The as keyword does a “safe” type cast, and returns null if the cast was not possible.

Type testing and type casting also work if the type being tested and cast is an interface type.

30.5. Back to the high-level view

Let’s revisit the last example in the previous chapter now. The different specialized implementations of dictionaries (Dictionary, SortedDictionary) all implement the interface IDictionary. So in the last example in the previous chapter, we set the return type of the method to IDictionary, and we changed the calling code to work in terms of that role rather than work with the type of the object.

This is a powerful technique. A role is more abstract than a type. By moving our thinking up to “what roles is each object capable of” rather than “What type of thing is this”, we create opportunities for phones that can also take photographs, or act as music players.

And putting a separate and explicit “contract” between our components — one side promises to fulfil the contract, the other side only uses the object in terms of what has been promised — leads to improved reliability in our systems.

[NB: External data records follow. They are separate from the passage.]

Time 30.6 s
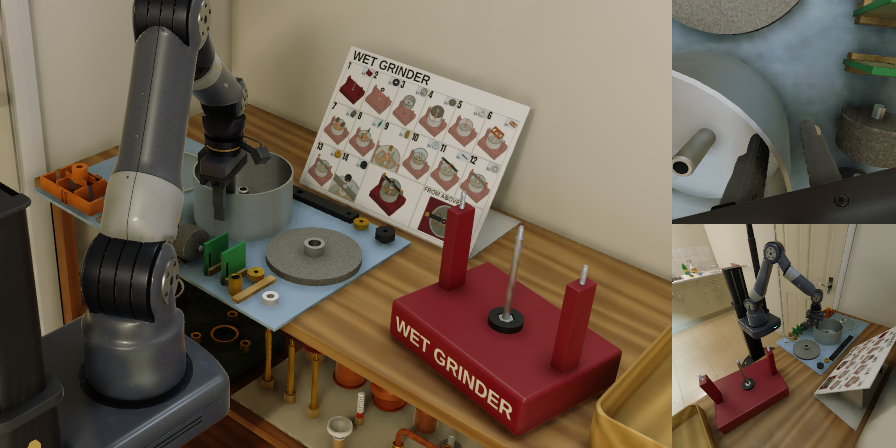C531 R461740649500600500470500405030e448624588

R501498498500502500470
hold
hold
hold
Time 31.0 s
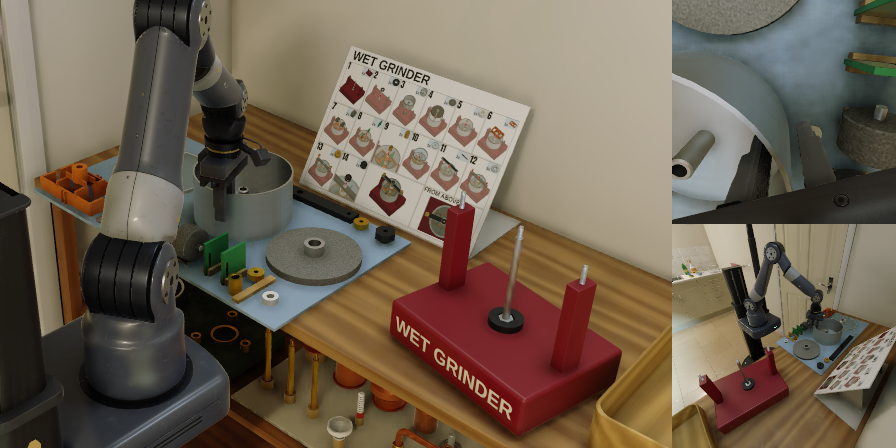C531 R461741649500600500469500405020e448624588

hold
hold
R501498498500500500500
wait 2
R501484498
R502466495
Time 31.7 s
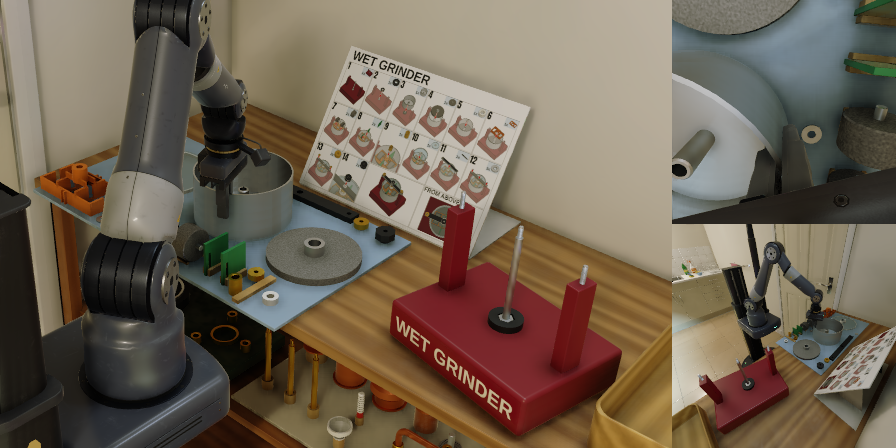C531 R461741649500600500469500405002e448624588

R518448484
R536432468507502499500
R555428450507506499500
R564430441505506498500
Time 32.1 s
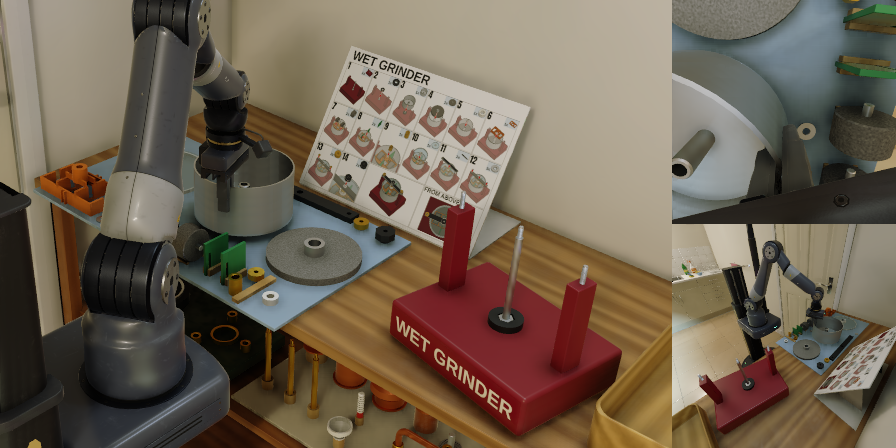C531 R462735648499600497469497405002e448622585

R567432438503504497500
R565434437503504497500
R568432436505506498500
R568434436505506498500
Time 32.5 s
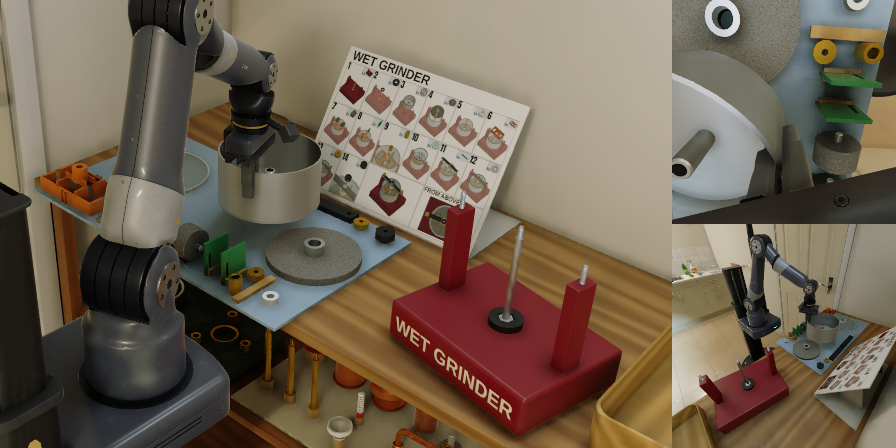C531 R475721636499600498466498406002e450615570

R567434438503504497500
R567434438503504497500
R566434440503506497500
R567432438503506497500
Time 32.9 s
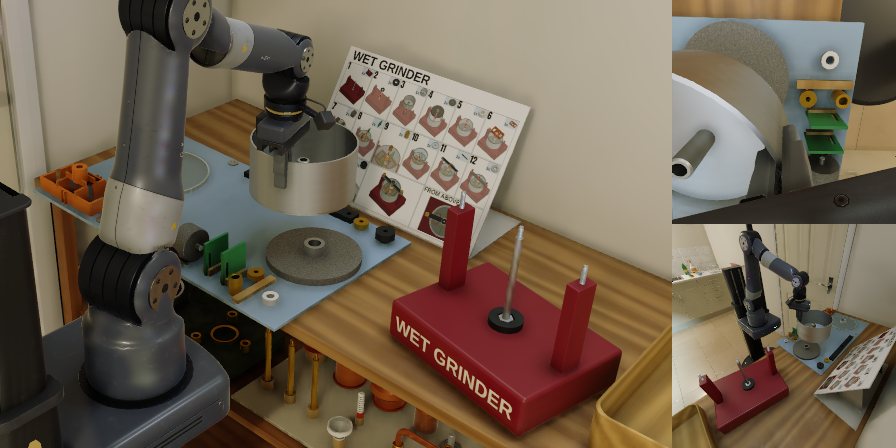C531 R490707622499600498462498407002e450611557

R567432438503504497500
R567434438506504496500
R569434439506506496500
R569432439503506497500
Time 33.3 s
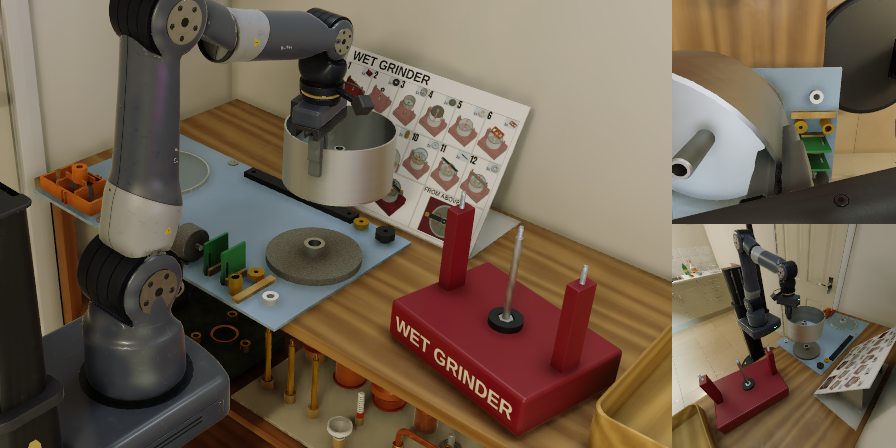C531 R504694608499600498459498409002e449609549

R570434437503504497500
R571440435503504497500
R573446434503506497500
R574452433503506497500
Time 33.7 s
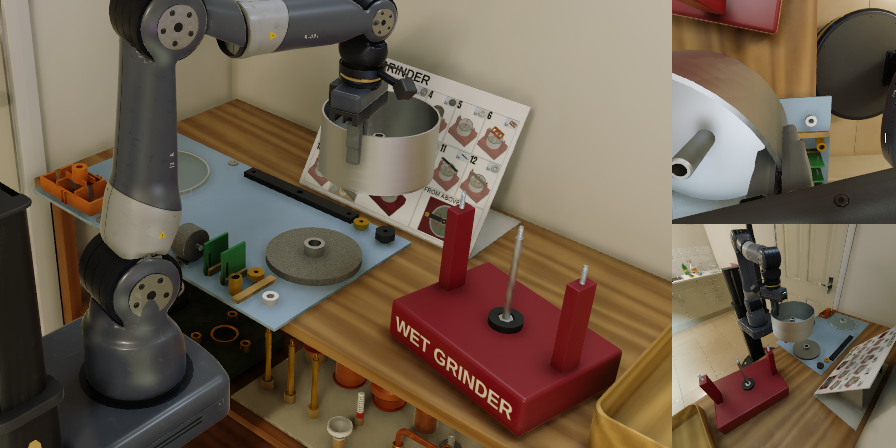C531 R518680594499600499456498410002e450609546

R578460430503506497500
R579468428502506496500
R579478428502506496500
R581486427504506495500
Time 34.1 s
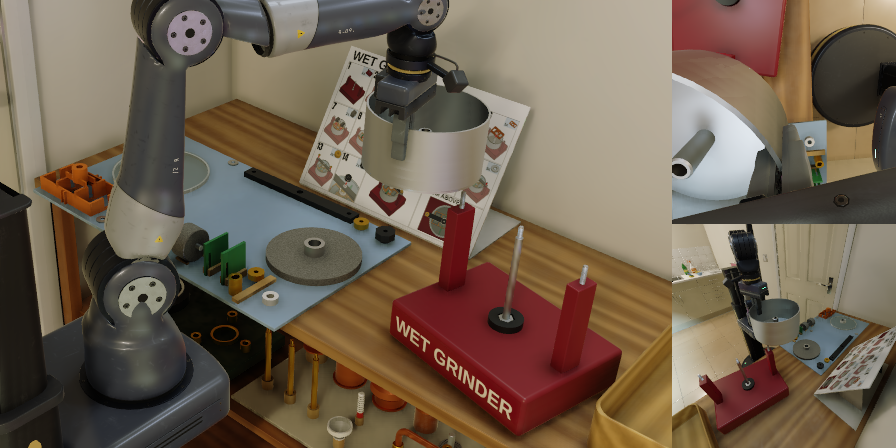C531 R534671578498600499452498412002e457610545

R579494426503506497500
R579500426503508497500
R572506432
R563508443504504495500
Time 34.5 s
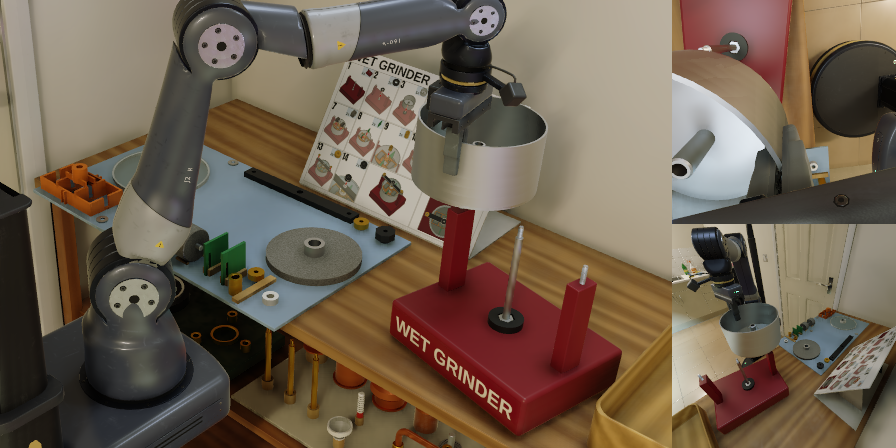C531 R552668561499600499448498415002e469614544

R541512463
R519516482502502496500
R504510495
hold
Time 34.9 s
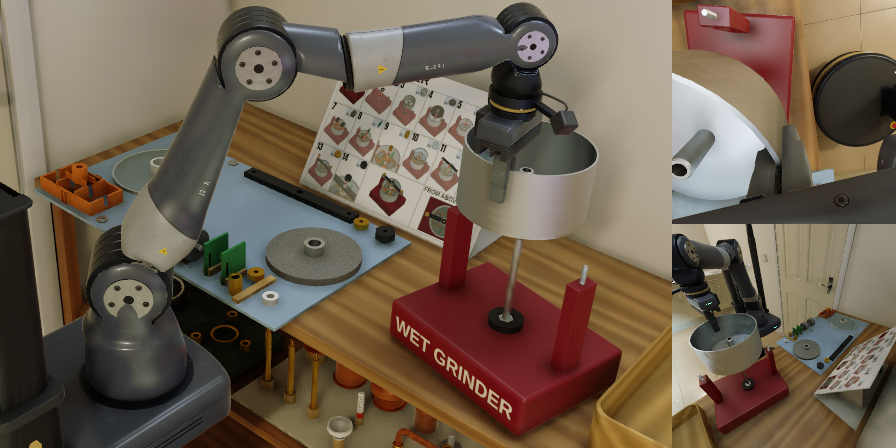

It is quite easy now for us to go back to our example at the end of the last chapter and choose some different dictionary implementation in the letterFreqs method. As long as our new choice implements IDictionary, nothing else will need changing.

Interfaces promote a kind of plug-and-play approach to software components, just as our USB interface allows a kind of plug-and-play way of hooking devices up to each other. As long as the interface is supported, we no longer have to care about the type of the object.

30.6. Glossary

implement an interface
A class that agrees to an interface contract is agreeing to provide certain functionality. It does so by providing properties and methods (and even other kinds of members) that fulfil its obligations.
interface (the informal usage)
The way something interacts with other components outside of itself. A gear lever in a motor car is an interface to the gearbox. In programming we use the word loosely to mean “the public members of a class”.
interface (a formal programming interface)
A specification of what methods and members an implementing class promises to the consumer of the functionality. Classes can implement many different interfaces.
role
Something that an object can do, as opposed to what it fundamentally is.
type cast
A conversion from one type to another.
type test
A test that lets us determine if an object is convertible to a specific type.

30.7. Exercises

  1. We want an interface called IMusicPlayer. What methods and members should an object have so that others can interact with it in its role as a music player?
  2. Some types are ICloneable. Look up the interface, discover what members it promises. Find at least two types that are cloneable, and two that are not. Are arrays cloneable? Are lists cloneable? What about DateTime and dictionaries?
  3. Serialization of an object means “to convert it into some textual representation”. For example, our XAML text is a serialized representation of the GUI window we design. Many types of objects can be serialized, so, as we might expect, there is an interface called ISerializable. Look up help for ISerializable and determine what members a class must provide in order to fulfil this role.